We design GradNet, a heterogeneous backbone network with specialized shallow and deep layers. The shallow layers employ a Cross-Stage Partial network (C2f) module to preserve edge and texture details of small objects. The deep layers feature a novel C2f-CGSA module that fuses a Convolutional Gated Linear Unit (CGLU) with Single-Head Self-Attention (SHSA) to achieve lightweight, local-to-global feature refinement.
We introduce a Token Statistical Self-Attention (TSSA) mechanism and construct the IST-Fusion (Inter-Scale Fusion based on Token Statistical Self-Attention) module. Building upon the Adaptive Information Fusion (AIFI) module for channel redundancy compression, we replace the standard Multi-Head Self-Attention (MHSA) with our TSSA. This reduces the complexity of cross-scale feature alignment from $$O(n^2)$$ to linear $$O(n)$$, enabling efficient processing of unmanned drone image features.
We devise a FineGrained-Detect head, a remote-sensing specialized component that directly connects to high-resolution shallow features, bypassing destructive downsampling. Paired with a lightweight fusion unit and scale-specific detection branches, it balances detail preservation and computational overhead explicitly for unmanned drone scenarios.

Under unified experimental conditions, ZY-DETR demonstrates superior performance. On the challenging VisDrone2019 dataset, it achieves an inference speed of 59.31 FPS and elevates the average precision AP@[0.5:0.95] from the RT-DETR baseline’s 20.3% to 23.5%. Notably, precision for small (AP_s), medium (AP_m), and large (AP_l) objects improved by 3.0, 3.6, and 7.7 percentage points, respectively. Cross-domain validation on the DOTA dataset test set shows an AP of 60.0% at 85.61 FPS, with balanced gains across all scales. These results confirm that ZY-DETR effectively mitigates small object miss-detection and inefficient multi-scale fusion in unmanned drone remote sensing.

Methodology

The overall architecture of the proposed ZY-DETR algorithm is illustrated below. It consists of three core components working in synergy: the GradNet heterogeneous backbone, the IST-Fusion linear-complexity cross-scale fusion module, and the FineGrained-Detect high-resolution detection head, followed by an end-to-end decoder. The system takes a 640×640 unmanned drone image as input and outputs target bounding box coordinates and class probabilities. The entire model contains 15.46M parameters and runs at 59.31 FPS, meeting the deployment requirements of resource-constrained unmanned drone edge devices. The协同 logic is as follows: GradNet performs hierarchical heterogeneous feature extraction, providing dedicated feature support for objects at different scales; IST-Fusion achieves linear-complexity cross-scale feature alignment, compressing both channel and spatial redundancy; FineGrained-Detect directly connects to the highest-resolution shallow features to maximize small object detail retention; and the decoder performs set prediction via query selection, eliminating NMS-induced latency.

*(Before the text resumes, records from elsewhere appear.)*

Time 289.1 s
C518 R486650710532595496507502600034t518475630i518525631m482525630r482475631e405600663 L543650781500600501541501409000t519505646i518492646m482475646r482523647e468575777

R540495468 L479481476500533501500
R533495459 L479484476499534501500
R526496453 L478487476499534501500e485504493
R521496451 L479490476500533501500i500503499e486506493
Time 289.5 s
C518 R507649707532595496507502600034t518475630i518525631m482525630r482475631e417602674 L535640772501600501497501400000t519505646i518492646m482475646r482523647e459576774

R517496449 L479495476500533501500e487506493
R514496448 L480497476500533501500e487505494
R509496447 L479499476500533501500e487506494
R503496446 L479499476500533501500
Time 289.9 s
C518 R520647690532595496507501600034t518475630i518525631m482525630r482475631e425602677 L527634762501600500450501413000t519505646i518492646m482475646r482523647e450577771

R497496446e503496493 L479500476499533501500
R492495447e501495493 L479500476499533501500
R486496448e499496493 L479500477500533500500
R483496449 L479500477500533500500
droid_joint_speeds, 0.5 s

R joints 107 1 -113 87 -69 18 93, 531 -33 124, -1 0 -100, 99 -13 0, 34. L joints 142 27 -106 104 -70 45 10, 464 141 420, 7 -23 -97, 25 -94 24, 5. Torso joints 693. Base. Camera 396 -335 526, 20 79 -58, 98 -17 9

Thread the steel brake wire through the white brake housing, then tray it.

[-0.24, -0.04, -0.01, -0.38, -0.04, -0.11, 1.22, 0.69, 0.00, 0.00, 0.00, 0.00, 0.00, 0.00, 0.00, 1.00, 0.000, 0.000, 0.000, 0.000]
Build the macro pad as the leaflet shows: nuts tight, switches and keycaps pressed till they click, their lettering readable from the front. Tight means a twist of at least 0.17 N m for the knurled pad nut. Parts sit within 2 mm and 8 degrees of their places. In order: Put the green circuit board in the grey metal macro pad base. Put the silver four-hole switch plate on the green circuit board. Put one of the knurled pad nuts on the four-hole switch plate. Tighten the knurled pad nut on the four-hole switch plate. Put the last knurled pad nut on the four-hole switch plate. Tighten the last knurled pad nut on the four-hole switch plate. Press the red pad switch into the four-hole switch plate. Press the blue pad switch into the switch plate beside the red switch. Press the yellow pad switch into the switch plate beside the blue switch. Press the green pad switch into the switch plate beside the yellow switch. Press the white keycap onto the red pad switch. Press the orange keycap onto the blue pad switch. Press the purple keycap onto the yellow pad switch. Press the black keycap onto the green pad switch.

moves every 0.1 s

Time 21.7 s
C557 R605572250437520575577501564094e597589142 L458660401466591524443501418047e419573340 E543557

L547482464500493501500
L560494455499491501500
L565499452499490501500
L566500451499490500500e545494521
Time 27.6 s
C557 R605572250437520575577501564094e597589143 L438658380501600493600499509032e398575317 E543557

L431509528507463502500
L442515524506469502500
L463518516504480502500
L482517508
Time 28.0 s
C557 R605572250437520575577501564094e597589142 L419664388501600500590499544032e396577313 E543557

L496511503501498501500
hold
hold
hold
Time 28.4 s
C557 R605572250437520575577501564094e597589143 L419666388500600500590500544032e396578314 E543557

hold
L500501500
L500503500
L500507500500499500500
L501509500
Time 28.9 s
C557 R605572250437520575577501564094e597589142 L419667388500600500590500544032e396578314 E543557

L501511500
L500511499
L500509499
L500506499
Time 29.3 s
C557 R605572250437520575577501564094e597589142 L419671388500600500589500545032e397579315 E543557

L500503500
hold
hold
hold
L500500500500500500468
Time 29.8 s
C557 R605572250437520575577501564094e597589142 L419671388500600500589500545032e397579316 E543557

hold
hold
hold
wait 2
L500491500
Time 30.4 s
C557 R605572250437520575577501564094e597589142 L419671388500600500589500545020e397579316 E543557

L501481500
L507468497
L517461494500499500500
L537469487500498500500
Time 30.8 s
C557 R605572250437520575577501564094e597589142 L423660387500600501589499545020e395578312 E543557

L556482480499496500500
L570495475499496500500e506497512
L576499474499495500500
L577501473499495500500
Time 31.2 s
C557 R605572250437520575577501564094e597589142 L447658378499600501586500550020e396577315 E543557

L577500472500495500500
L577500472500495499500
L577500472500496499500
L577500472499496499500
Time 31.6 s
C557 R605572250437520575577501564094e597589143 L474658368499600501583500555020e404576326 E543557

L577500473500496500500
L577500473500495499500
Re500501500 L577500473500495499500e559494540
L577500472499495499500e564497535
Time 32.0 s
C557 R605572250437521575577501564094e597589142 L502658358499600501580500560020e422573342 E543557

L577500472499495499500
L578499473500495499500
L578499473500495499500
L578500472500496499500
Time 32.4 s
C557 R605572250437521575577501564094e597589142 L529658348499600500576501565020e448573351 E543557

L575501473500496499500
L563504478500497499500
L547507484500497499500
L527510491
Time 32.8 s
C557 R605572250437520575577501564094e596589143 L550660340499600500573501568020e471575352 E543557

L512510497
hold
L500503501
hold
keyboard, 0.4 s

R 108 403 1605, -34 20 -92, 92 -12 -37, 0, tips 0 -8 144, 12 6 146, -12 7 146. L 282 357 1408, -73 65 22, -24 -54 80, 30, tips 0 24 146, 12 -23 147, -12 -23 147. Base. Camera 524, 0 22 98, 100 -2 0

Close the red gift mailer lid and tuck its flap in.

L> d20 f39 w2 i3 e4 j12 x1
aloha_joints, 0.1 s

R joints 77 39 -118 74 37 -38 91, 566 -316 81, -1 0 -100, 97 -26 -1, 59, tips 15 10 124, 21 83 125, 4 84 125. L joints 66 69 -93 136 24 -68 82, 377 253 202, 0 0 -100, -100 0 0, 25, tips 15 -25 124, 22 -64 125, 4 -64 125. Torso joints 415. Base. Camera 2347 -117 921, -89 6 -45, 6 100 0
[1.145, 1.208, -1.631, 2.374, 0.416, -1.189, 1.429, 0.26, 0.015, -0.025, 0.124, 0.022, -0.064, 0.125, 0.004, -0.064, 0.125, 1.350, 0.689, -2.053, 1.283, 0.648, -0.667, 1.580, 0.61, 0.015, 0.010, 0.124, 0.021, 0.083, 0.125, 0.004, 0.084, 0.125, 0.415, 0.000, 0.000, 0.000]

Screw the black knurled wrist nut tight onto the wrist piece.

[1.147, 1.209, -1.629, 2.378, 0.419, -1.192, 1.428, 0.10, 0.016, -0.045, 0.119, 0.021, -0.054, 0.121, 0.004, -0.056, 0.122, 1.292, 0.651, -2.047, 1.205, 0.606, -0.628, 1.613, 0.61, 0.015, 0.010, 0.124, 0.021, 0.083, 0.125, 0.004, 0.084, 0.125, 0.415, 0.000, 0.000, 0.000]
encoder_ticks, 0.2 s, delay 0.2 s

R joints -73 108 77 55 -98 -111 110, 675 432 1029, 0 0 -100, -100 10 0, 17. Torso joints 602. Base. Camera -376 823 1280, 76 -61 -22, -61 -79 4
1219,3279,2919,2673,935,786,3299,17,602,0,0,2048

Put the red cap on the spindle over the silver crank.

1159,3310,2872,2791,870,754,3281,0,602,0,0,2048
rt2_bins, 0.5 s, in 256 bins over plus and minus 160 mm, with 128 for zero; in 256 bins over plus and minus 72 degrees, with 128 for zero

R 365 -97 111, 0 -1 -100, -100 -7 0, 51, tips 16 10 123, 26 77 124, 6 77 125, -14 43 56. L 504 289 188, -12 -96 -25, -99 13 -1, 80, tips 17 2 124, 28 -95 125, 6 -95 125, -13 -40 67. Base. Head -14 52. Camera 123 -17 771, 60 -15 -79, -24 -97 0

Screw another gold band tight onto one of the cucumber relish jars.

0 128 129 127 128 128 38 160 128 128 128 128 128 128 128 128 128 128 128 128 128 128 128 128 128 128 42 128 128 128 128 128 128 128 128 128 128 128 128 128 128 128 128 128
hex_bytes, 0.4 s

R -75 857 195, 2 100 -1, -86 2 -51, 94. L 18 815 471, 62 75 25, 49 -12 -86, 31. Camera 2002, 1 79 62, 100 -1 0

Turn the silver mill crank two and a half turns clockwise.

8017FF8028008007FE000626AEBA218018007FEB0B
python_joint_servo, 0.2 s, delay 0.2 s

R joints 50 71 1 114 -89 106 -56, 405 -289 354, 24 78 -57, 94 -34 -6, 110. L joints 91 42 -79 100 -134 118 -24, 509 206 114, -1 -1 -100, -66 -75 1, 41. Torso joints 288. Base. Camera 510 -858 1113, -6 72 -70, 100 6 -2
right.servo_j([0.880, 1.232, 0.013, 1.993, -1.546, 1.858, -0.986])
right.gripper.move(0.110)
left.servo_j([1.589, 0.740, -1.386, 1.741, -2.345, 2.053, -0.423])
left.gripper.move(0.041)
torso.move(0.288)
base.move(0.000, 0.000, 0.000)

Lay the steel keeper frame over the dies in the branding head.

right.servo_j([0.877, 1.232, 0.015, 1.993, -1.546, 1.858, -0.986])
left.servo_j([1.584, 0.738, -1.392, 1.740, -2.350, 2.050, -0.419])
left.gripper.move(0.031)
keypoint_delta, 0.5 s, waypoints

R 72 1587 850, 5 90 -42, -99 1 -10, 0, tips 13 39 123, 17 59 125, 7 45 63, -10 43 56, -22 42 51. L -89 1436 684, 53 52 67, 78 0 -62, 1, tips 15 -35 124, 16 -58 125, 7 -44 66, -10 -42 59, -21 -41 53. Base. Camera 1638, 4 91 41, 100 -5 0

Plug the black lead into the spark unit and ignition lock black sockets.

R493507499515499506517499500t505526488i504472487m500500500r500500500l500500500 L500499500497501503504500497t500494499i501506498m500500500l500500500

GradNet: A Heterogeneous Backbone Network

GradNet adopts a four-level hierarchical residual structure (C2 to C5), achieving 32x downsampling through dedicated modules at each level. Its core innovation is a lightweight dual-path feature optimization strategy. The design goal is to balance small object detail preservation with medium/large object semantic refinement under a lightweight constraint, moving away from traditional homogeneous backbones. Shallow layers (C2/C3) focus on retaining fine-grained details like edges and textures, while deep layers (C4/C5) specialize in lightweight local-to-global feature refinement. The initial embedding stage is also optimized to minimize early feature loss.

Initial Embedding Stage: An input 640×640 unmanned drone image is processed by two consecutive 3×3 convolutional layers (with strides of 1 and 2, and no pooling). This quickly downsamples the image to C2 features at 320×320 resolution. The use of small-strided convolution and the absence of pooling prevents the loss of small object details typical of early pooling operations, effectively preserving edge and texture information critical for subsequent small object detection in unmanned drone imagery.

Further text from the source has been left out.